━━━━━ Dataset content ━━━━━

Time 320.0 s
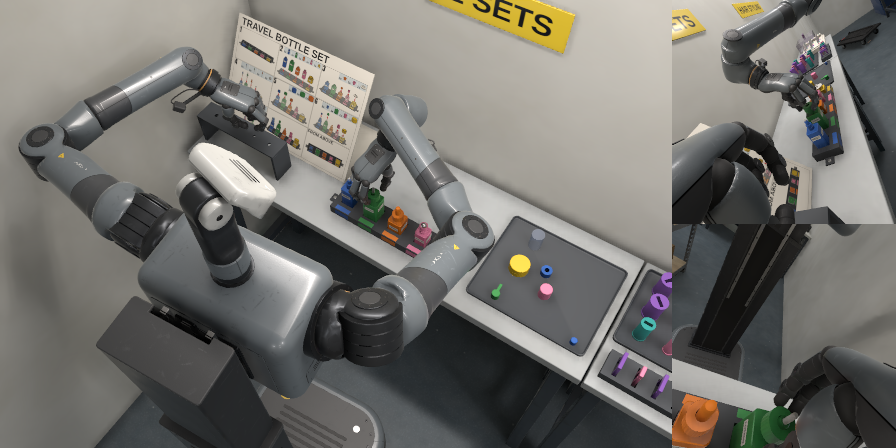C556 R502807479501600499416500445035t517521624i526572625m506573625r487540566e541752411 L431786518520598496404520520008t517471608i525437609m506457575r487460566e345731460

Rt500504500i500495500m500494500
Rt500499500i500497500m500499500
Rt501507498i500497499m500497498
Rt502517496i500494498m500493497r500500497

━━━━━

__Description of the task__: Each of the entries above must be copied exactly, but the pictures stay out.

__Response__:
Time 320.0 s
C556 R502807479501600499416500445035t517521624i526572625m506573625r487540566e541752411 L431786518520598496404520520008t517471608i525437609m506457575r487460566e345731460

Rt500504500i500495500m500494500
Rt500499500i500497500m500499500
Rt501507498i500497499m500497498
Rt502517496i500494498m500493497r500500497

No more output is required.